第495章 暗流汹涌各显神通(第4页)
但她更深的愤怒,来自于一种无力感。
是的,无力。
她可以凭借太后的权威,压制朝堂上的异议,可以扶植自己的幼子,可以谋划兄终弟及。
但她无法忽视一支能征善战、刚刚取得大捷、士气正旺的边军的明确态度。
尤其是,这支军队的统帅,刚刚用最强硬的方式,表明了立场。
“他是在赌,赌我不敢冒天下之大不韪,赌我不敢拿江山社稷的稳定去冒险。”
窦太后浑浊的眼中闪过一丝锐利,“他赌对了。
现在,确实不能动,至少不能明着动。

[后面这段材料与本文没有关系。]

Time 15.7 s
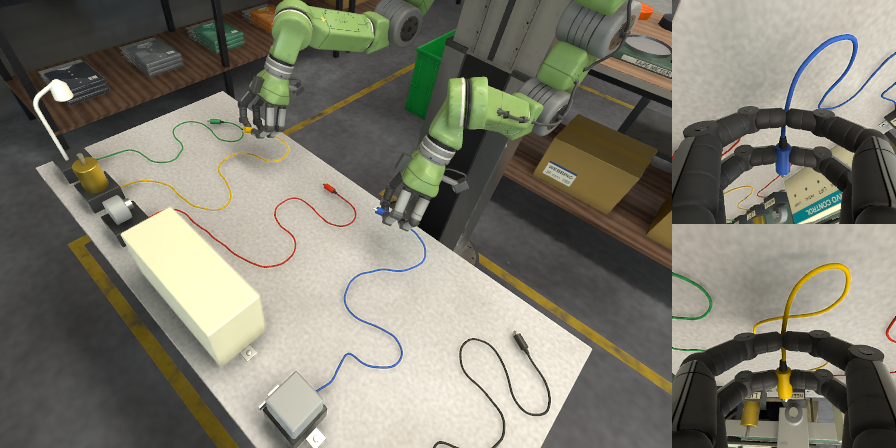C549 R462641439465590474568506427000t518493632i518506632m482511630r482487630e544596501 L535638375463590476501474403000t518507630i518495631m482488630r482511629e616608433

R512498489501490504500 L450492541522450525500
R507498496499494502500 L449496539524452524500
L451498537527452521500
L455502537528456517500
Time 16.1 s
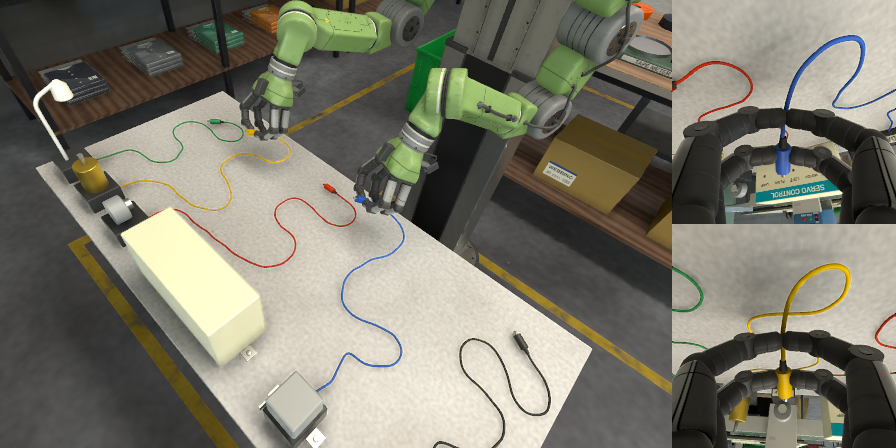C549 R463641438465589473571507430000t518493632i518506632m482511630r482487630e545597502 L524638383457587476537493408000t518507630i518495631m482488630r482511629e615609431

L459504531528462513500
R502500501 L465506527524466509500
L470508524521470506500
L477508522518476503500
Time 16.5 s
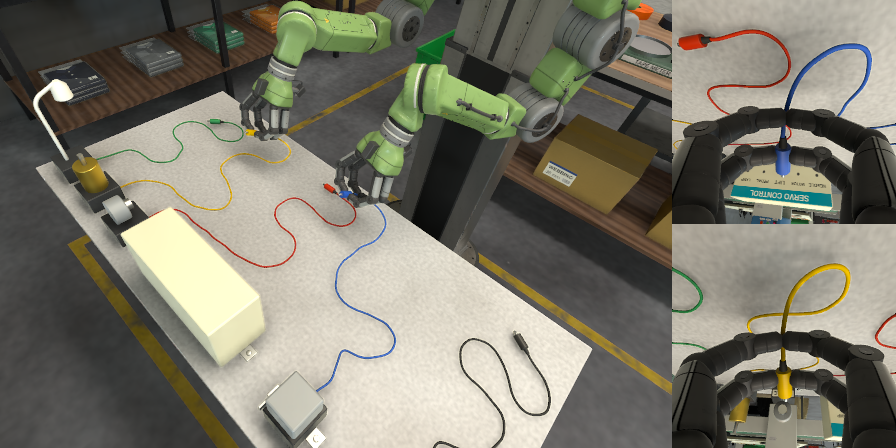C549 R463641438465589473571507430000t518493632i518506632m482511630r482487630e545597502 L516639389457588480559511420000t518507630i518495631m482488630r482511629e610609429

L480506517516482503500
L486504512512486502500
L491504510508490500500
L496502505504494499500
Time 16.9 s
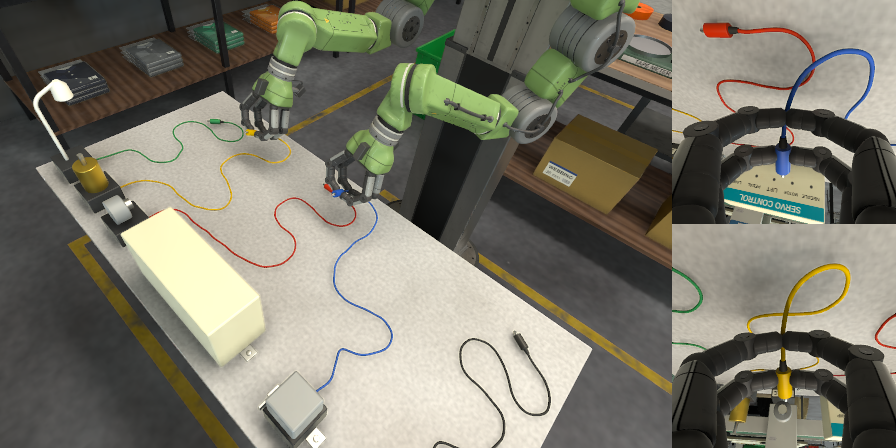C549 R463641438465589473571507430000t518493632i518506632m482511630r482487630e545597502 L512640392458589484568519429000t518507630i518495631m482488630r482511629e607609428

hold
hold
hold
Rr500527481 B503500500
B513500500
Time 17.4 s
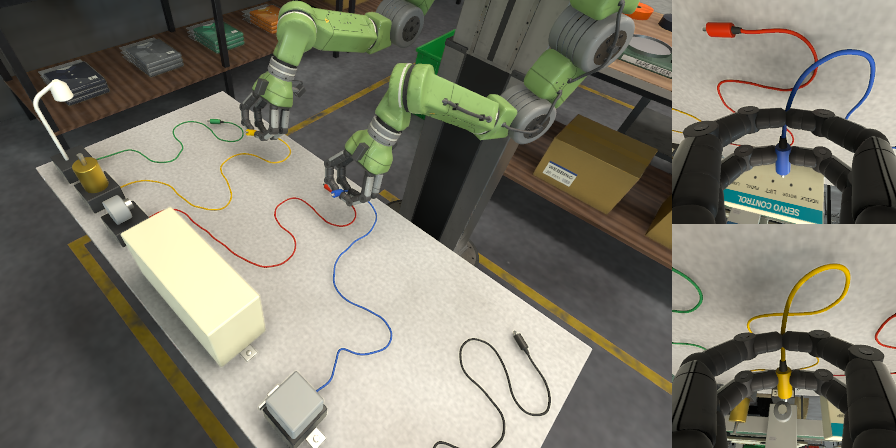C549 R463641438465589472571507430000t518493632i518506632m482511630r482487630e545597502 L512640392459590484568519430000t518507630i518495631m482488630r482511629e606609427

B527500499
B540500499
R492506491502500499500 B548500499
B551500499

”
可难道就这样认了?让刘荣那个懦弱、背后还站着栗姬那个蠢妇的孙子坐上皇位?然后看着自己宠爱、寄予厚望的幼子武儿,将来要向这个侄子俯首称臣,甚至可能在某一天,被这个侄子猜忌、削藩、乃至……她不敢想下去。
不,绝不!
这江山,是启儿(景帝)的,也应该是她最疼爱的武儿的!
但李玄业……像一块又臭又硬的石头,挡在了路上。
“太后,”
殿外传来宦官小心翼翼的通禀声,“丞相卫绾、大将军窦婴,在殿外求见。”
窦太后面色一冷。
他们来做什么?是来逼宫,还是来“解释”
?她深吸一口气,压下翻腾的心绪,恢复了那副高深莫测的平静模样:“宣。”
卫绾和窦婴一前一后进入殿中,大礼参拜。
两人神色都颇为凝重。
“平身吧。”
窦太后的声音听不出喜怒,“灵前之事,你二人,做得好啊。”
这话意味深长,既是褒奖(暂时稳住了局面),也是不满(未能完全压制梁王,反而让李玄业借机示威)。
卫绾躬身道:“老臣惶恐。
灵前争执,有失体统,然国本大事,不得不争。
幸赖太后圣明烛照,暂稳大局。
李靖王奏表虽言辞激烈,然其心系社稷,忠于先帝,亦可见一斑。
还望太后体谅边将戍守之苦,勿要因此生隙。”
窦婴也道:“太后,李靖王乃国之柱石,高阙血战,方保北疆无虞。
其人性情刚直,言辞或有冲撞,然忠心可鉴。
今国丧期间,朝廷正当倚重边镇,以安内外。